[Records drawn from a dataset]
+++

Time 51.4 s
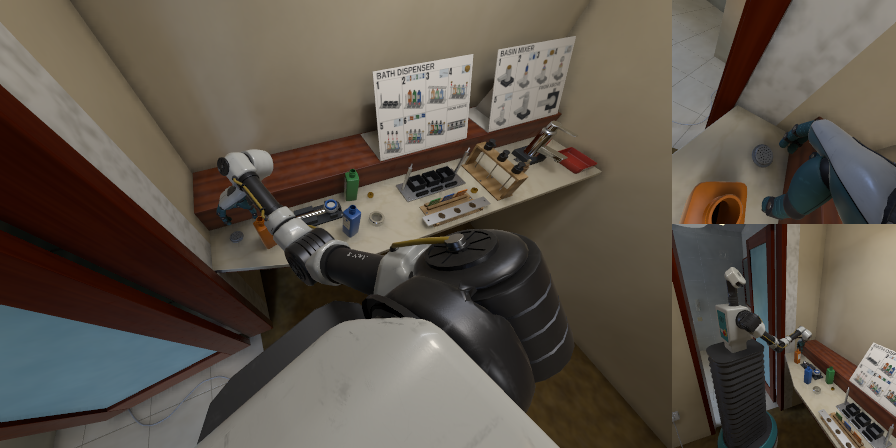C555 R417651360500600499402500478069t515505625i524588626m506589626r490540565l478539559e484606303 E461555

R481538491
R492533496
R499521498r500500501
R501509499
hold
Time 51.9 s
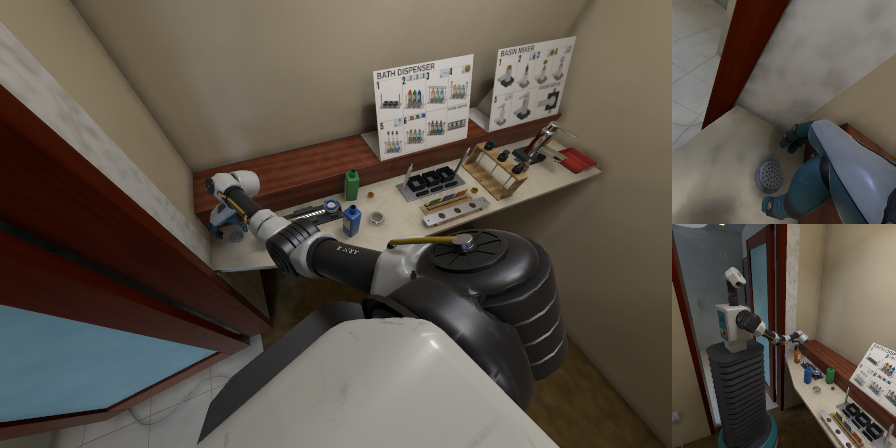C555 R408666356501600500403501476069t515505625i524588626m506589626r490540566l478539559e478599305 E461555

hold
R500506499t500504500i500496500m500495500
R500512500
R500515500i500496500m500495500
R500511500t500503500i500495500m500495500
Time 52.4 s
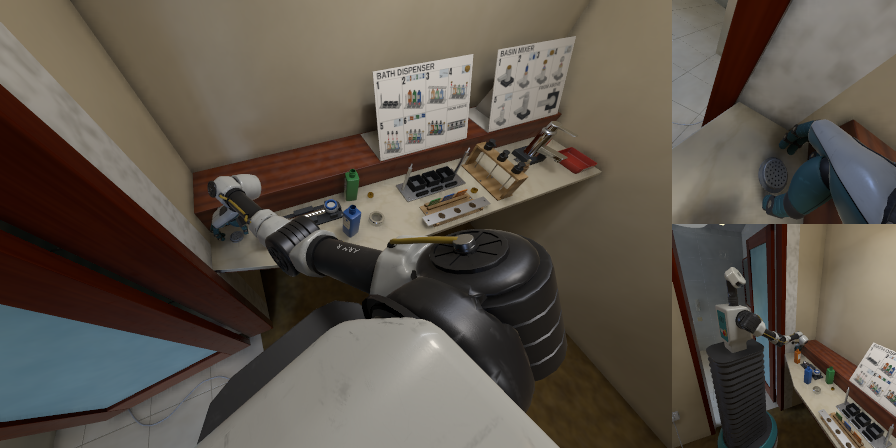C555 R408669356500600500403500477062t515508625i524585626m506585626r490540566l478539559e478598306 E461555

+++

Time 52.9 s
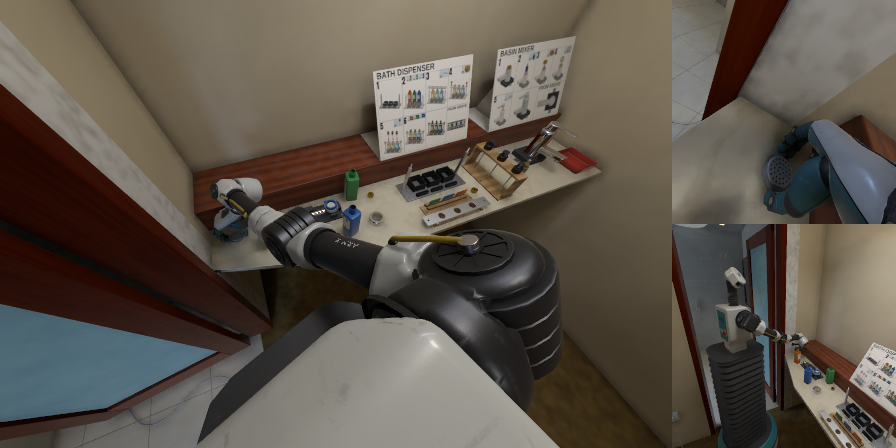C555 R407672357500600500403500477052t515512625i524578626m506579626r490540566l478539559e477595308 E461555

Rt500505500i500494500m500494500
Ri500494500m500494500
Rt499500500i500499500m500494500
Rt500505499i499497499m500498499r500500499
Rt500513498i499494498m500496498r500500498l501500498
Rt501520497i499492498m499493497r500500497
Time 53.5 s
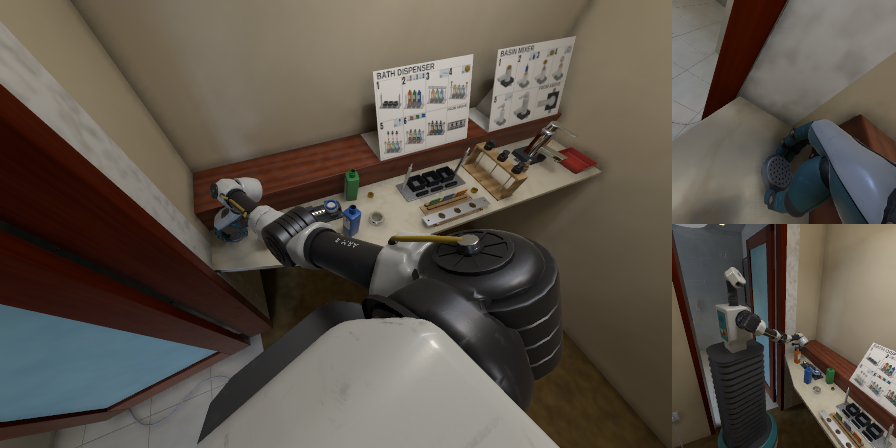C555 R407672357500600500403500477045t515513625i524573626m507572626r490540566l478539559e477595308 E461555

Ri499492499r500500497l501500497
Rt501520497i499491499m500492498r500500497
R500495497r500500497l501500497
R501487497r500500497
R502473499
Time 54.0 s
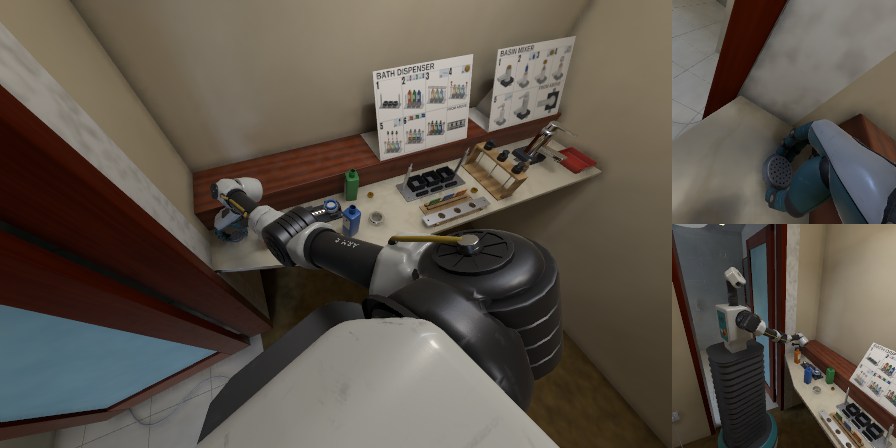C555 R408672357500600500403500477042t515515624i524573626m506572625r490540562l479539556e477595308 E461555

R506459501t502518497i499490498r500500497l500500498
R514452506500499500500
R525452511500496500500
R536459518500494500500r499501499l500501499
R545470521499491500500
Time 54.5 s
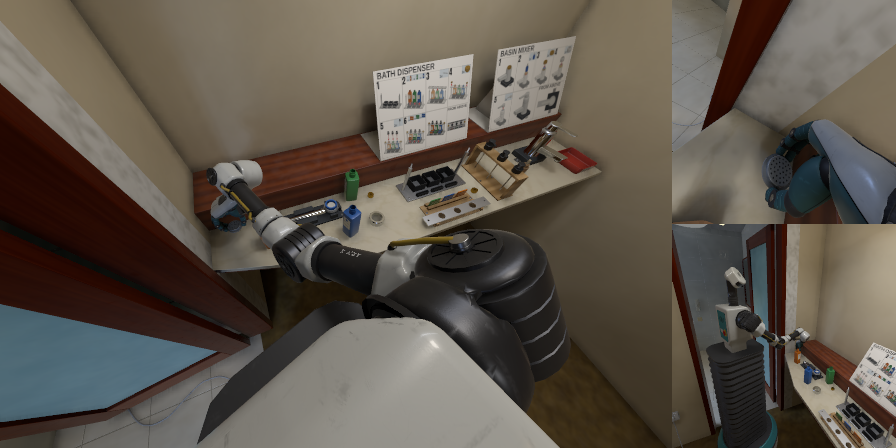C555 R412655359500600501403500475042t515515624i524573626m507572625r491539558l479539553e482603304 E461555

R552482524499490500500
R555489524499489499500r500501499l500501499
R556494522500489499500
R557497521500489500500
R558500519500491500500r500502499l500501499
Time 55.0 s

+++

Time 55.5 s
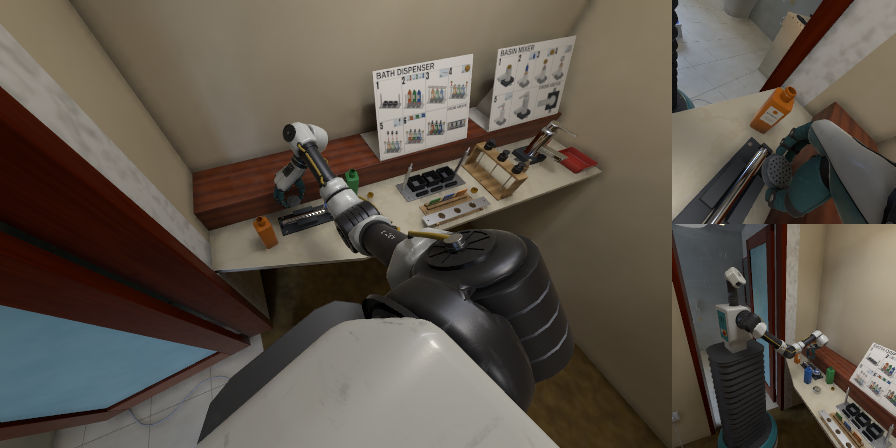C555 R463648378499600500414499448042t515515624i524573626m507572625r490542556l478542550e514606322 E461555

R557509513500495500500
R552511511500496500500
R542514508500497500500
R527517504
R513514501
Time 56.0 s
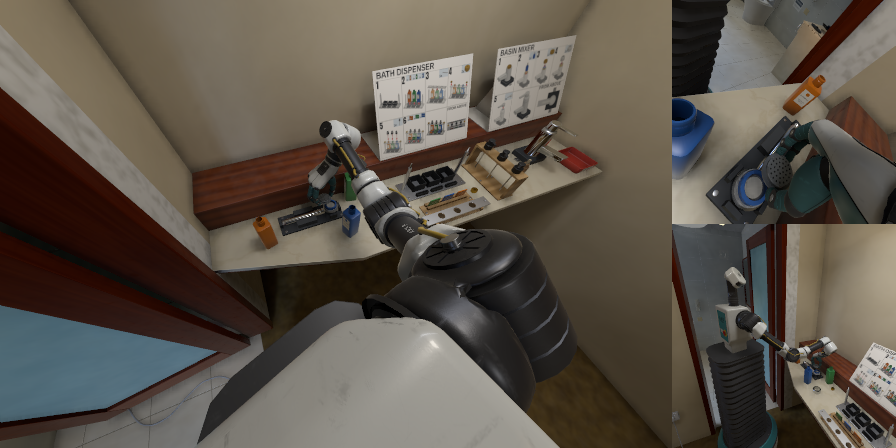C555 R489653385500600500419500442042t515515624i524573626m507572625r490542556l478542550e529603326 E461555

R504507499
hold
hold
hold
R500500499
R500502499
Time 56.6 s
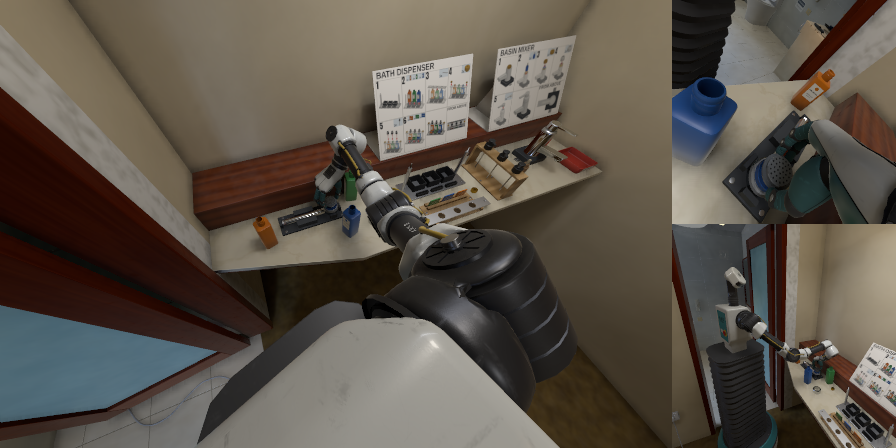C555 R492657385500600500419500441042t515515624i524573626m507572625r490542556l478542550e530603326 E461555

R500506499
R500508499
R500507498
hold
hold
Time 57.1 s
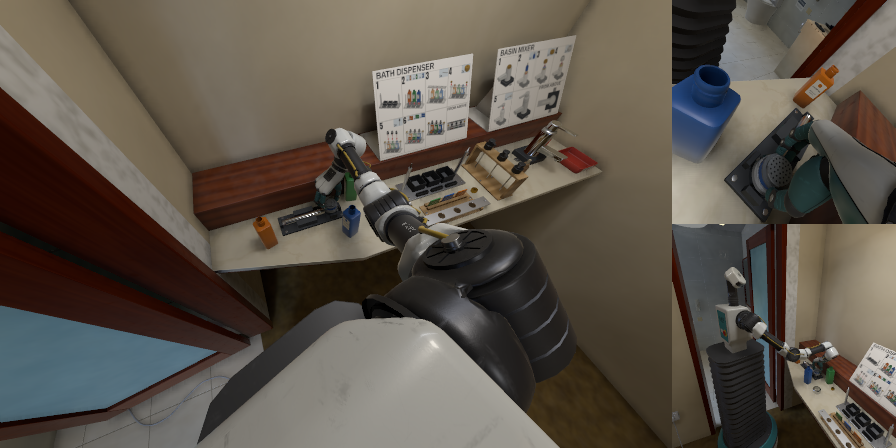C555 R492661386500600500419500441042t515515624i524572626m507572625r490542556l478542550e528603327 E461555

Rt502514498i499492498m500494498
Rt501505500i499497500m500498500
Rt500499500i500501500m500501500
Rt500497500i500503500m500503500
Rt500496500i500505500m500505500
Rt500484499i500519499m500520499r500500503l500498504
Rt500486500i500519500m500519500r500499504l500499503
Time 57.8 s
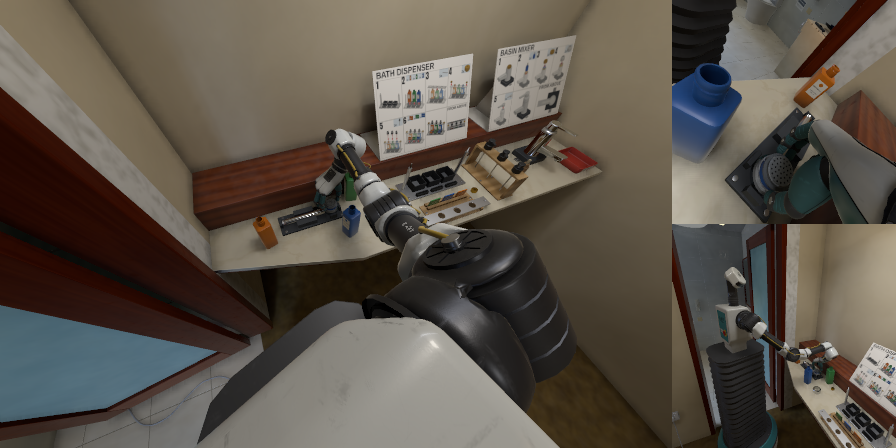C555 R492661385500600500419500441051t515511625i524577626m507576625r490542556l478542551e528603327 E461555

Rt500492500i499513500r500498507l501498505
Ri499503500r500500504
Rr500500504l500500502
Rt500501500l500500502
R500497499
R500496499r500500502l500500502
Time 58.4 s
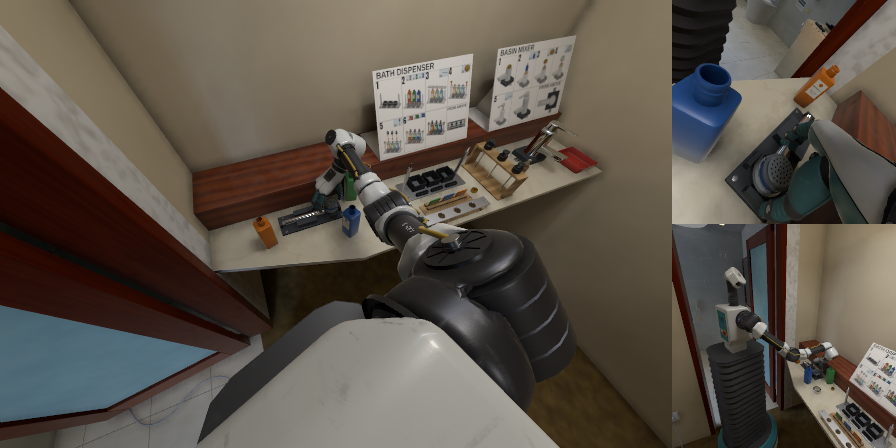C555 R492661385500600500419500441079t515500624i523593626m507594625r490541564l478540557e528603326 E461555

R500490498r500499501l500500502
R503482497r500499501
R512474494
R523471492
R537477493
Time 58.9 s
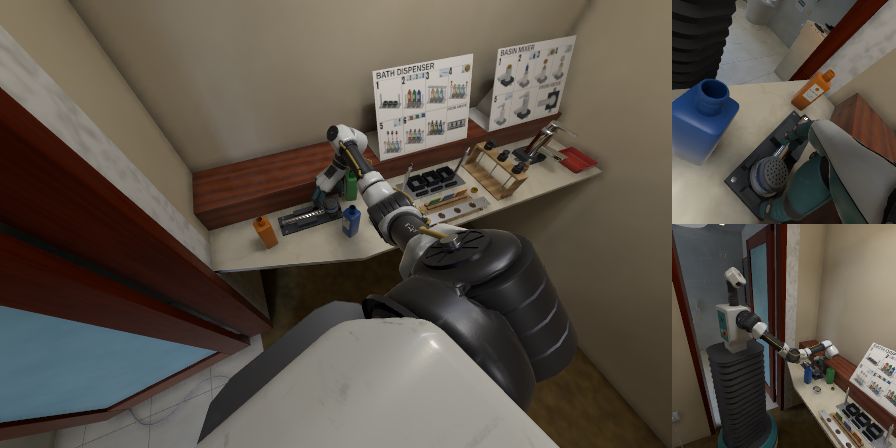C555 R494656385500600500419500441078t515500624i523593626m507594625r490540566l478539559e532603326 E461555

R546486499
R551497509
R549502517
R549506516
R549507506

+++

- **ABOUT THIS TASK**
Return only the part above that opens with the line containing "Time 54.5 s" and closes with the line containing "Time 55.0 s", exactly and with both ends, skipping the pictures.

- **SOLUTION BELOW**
Time 54.5 s
C555 R412655359500600501403500475042t515515624i524573626m507572625r491539558l479539553e482603304 E461555

R552482524499490500500
R555489524499489499500r500501499l500501499
R556494522500489499500
R557497521500489500500
R558500519500491500500r500502499l500501499
Time 55.0 s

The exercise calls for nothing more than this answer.